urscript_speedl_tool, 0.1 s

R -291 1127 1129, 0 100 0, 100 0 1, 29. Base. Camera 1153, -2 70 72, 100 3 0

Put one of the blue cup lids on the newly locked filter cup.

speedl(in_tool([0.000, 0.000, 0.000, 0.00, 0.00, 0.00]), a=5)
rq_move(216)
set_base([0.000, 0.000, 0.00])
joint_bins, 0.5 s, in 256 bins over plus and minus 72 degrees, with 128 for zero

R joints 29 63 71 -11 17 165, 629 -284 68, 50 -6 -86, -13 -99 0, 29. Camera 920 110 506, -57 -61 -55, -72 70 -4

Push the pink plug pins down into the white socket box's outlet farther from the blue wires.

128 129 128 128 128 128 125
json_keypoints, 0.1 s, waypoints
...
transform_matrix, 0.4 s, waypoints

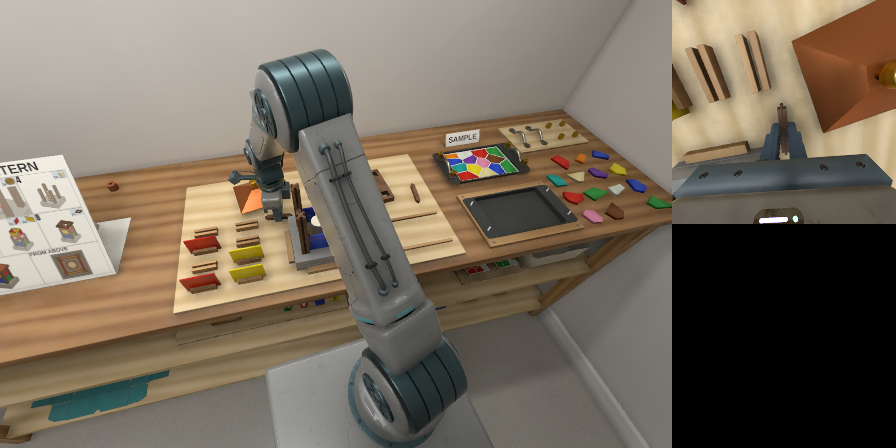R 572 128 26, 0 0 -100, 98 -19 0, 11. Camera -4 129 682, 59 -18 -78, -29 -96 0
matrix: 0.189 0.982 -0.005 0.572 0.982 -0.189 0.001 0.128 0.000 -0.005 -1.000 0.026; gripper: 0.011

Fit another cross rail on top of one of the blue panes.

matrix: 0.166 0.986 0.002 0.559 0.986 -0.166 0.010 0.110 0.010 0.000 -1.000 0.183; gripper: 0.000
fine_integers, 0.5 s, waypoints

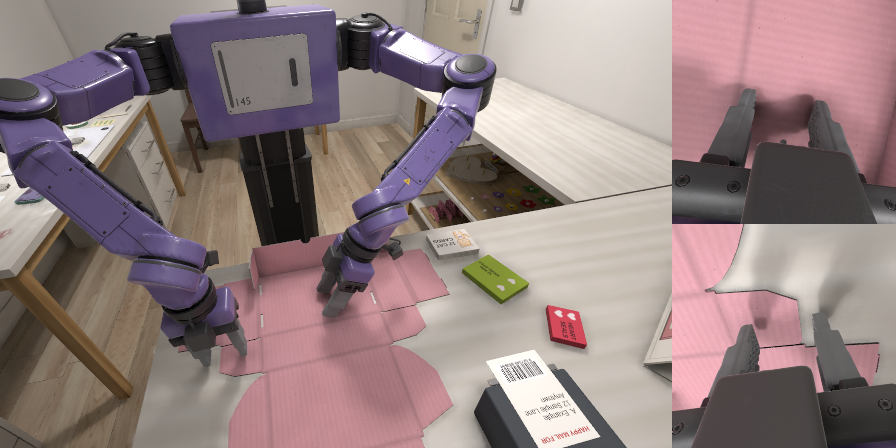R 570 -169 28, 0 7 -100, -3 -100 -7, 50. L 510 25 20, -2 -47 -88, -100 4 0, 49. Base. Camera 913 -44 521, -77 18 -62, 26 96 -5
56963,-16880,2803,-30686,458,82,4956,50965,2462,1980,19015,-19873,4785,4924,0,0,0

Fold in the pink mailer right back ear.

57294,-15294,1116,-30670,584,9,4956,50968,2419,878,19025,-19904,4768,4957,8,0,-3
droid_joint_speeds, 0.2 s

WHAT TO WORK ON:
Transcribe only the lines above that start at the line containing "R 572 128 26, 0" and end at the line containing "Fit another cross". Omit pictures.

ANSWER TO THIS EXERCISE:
R 572 128 26, 0 0 -100, 98 -19 0, 11. Camera -4 129 682, 59 -18 -78, -29 -96 0
matrix: 0.189 0.982 -0.005 0.572 0.982 -0.189 0.001 0.128 0.000 -0.005 -1.000 0.026; gripper: 0.011

Fit another cross rail on top of one of the blue panes.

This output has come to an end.